President Donald Trump is waging war against a century-old tradition in the Senate that both Republicans and Democrats don’t want to touch.
Trump has ebbed and flowed in his disdain for the blue slip tradition in the upper chamber, taking out his frustrations on Senate Judiciary Chair Chuck Grassley, R-Iowa, and other Republicans who have drawn a firm line in the sand for their support of the practice.
Much of his anger stemmed from the blue slip’s role in derailing a pair of his hand-picked U.S. attorney nominees — Alina Habba and Lindsey Halligan — last year.
Trump sounded off on the practice late last year in the Oval Office, arguing that the GOP should ‘get rid of blue slips, because, as a Republican President, I am unable to put anybody in office having to do with US attorneys or having to do with judges.’
But the practice, which has been around since World War I, is likely not going anywhere, given that it’s been a valuable tool for minority parties to block nominees.
The tradition allows for home state senators to weigh in on judicial nominees, giving them a say on who does and doesn’t move forward. Returning a blue slip is the equivalent of giving a thumbs up to the nominees moving forward, while keeping the slip effectively blocks the process.
While the tradition was used to block both Halligan and Habba, both of whom served as Trump’s attorneys while in between stints in the White House, Republicans have still been successful in confirming several of the president’s judicial picks.
Grassley noted in a post on X that ‘nearly 1/5 of the 417 nominees who were confirmed this [year] went’ through his committee.
‘I’m ready to process even more in the new [year] just need materials from WH and DOJ so [committee] can continue contributing to Senate’s historic nominations progress,’ he said.
While Senate Democrats tried to block as many of Trump’s nominees throughout last year, Republicans changed the rules to ram more through. That resulted in the upper chamber confirming 36 U.S. attorneys and 26 federal judges.
Four of those were from Democratic senators with blue slips in Pennsylvania, New Hampshire, Michigan and Minnesota, where the Trump administration’s usage of the Immigration and Customs Enforcement agents has faced legal challenges.
Both of Minnesota’s Democratic Sens. Amy Klobuchar and Tina Smith, who aren’t quiet critics of Trump and his administration, returned their blue slips for U.S. Attorney Daniel Rosen last year.
‘Putting aside political differences, he is respected across the board in Minnesota, and so I thought he would be a good U.S. attorney,’ Smith said.
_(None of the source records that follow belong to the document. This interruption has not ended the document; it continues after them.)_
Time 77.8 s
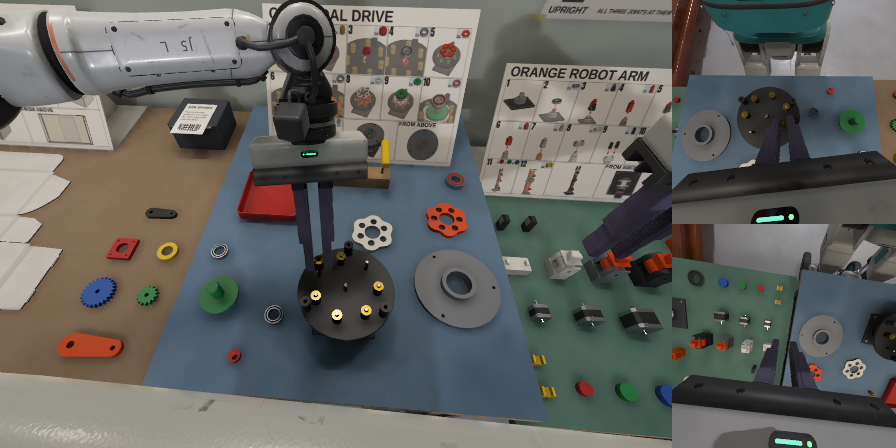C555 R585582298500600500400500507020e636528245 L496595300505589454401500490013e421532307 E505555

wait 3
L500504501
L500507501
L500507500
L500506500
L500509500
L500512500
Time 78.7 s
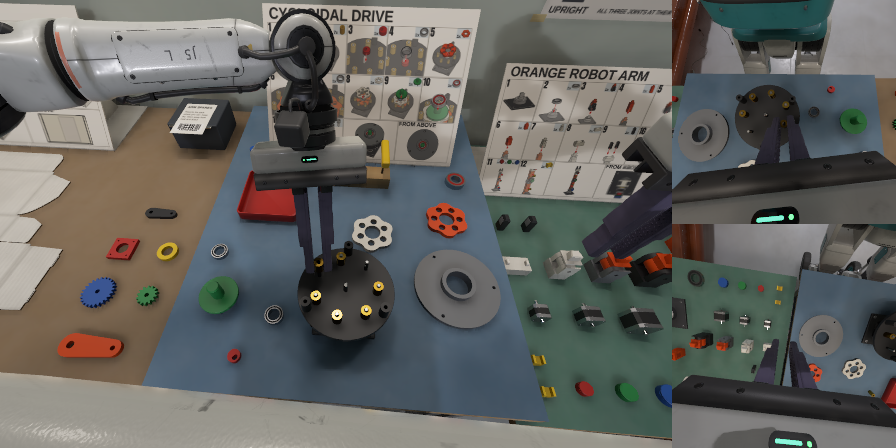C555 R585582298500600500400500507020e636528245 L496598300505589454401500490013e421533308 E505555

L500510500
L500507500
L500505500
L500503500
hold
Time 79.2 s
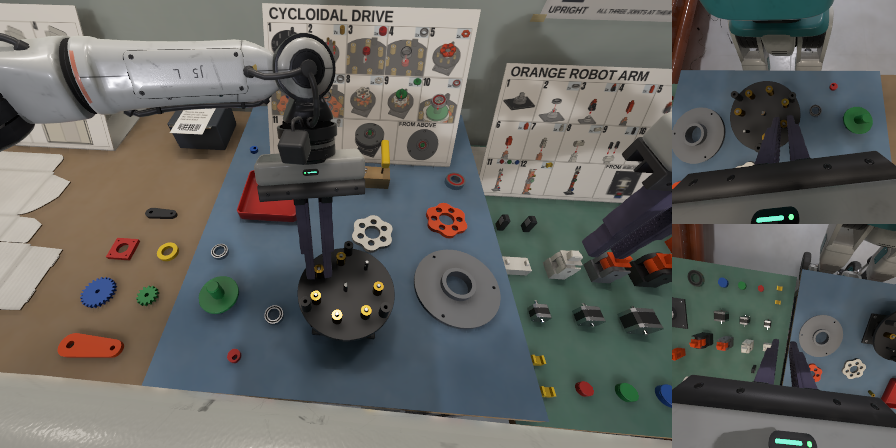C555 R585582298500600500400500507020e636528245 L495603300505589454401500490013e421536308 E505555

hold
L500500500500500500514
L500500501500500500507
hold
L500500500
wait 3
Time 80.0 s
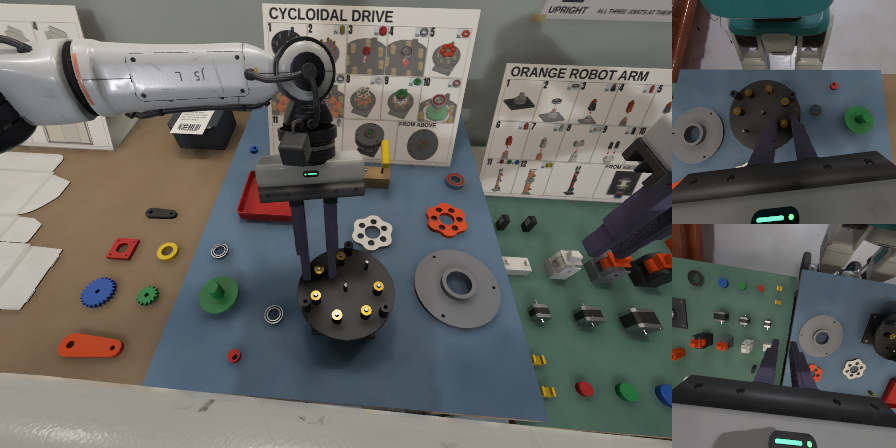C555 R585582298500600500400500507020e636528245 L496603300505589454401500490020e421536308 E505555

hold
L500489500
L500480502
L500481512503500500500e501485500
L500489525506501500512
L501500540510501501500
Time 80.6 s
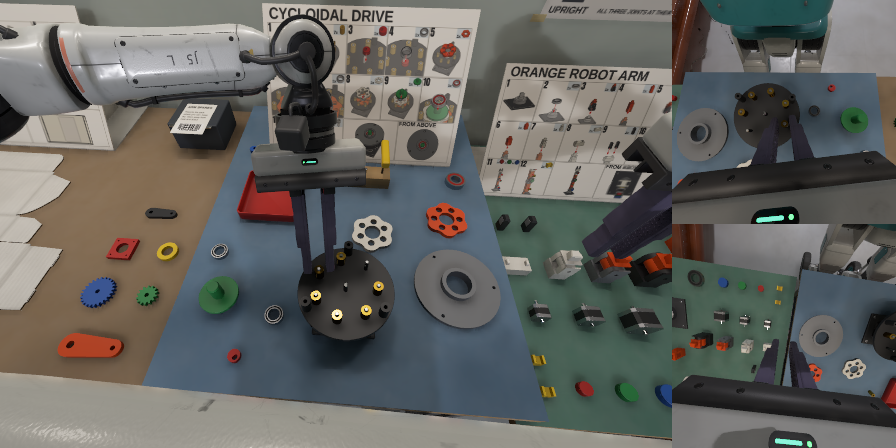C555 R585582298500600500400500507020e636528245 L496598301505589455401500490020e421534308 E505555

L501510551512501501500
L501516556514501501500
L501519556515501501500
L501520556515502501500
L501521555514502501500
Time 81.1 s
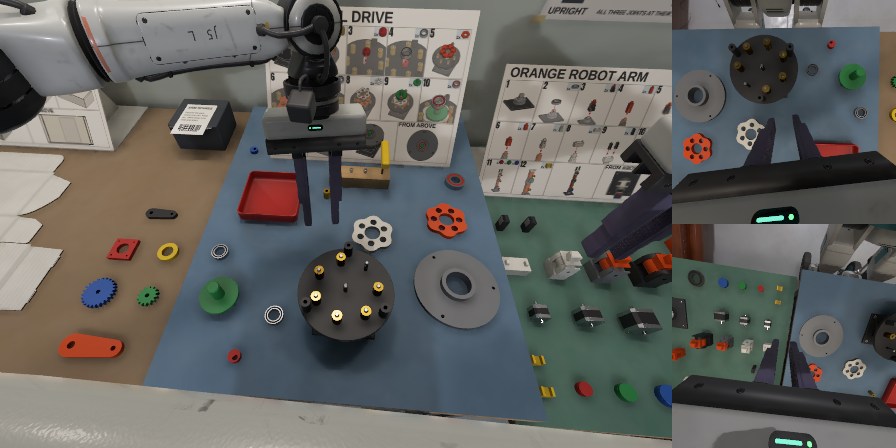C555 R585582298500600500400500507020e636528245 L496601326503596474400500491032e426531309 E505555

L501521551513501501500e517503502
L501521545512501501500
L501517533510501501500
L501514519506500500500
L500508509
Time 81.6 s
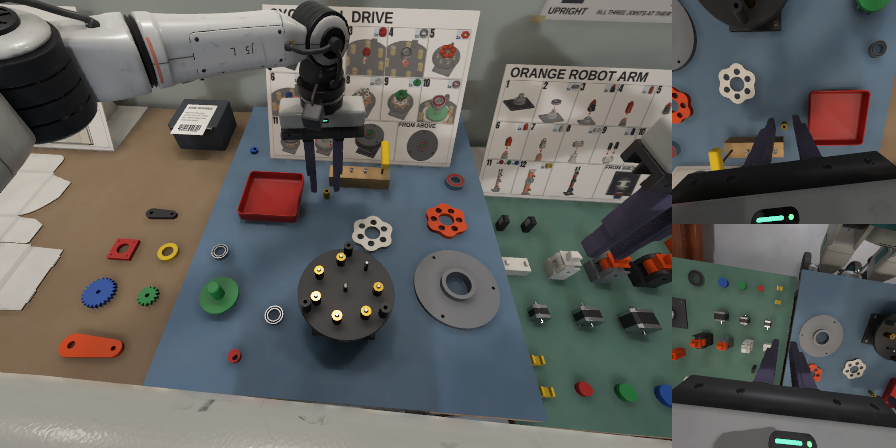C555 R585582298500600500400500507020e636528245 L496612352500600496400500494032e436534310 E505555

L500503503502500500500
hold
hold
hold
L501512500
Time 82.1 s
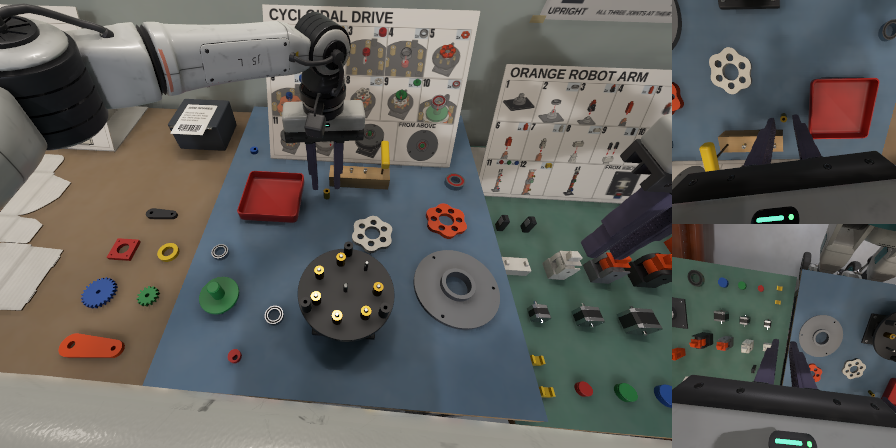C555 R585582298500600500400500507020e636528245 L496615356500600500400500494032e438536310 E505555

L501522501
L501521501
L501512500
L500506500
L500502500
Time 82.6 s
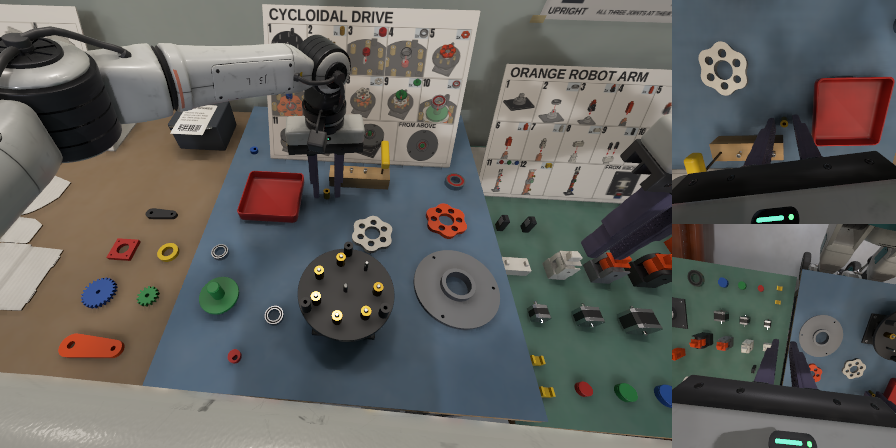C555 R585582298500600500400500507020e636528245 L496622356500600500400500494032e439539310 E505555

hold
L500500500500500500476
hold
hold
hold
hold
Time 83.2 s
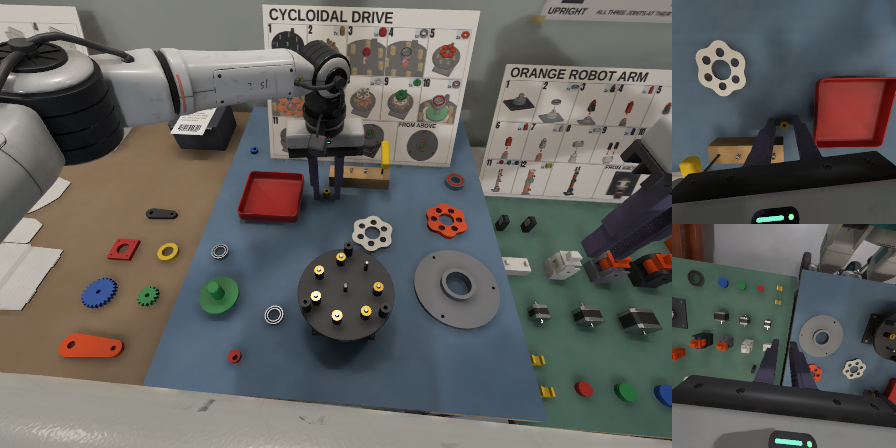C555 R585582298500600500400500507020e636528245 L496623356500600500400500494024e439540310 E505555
And notably, the blue slip tradition was used by Republicans to ensure that Trump would have 15 judges to appoint once he took office, blocking several of former President Joe Biden’s nominees in the process. There is also not a single blue slip holding up a judicial nominee currently making its way through the process.
There have also been several Senate Republicans who have pushed back against Trump’s demand to decimate the tradition, including Sens. Thom Tillis, R-N.C., and John Kennedy, R-La., both members of the Judiciary Committee.
They argued that the entire point of the blue slip was to ensure that individual senators got to have a say on the matter, and that the ‘issue cut both ways.’
‘I would urge my colleagues to respectfully tell the president that we would do damage to this institution, and we would do damage to the power of individual senators if we were to rescind the blue slip,’ Tillis said on the Senate floor last year.
Like many instances of Trump’s desire to take a sledgehammer to Senate tradition or procedure, Republicans largely aren’t biting.
And neither are members of Senate GOP leadership, including Senate Majority Leader John Thune, R-S.D., who last year argued that there was more of an ‘intense feeling about preserving the blue slip maybe even than there is the filibuster.’
Thune noted that he and fellow South Dakota Republican Sen. Mike Rounds both took advantage of the blue slip process to ensure that their state had a Republican-appointed district court judge for the first time since former President Ronald Reagan’s presidency.
‘There were two vacancies,’ Thune said. ‘They wanted one Dem, we gave them a Dem, we got a Republican person into that position in South Dakota. So it’s — there are examples of how that process, I think, works to our advantage, and that’s what most senators hang on to when it comes to a discussion about the blue slip.’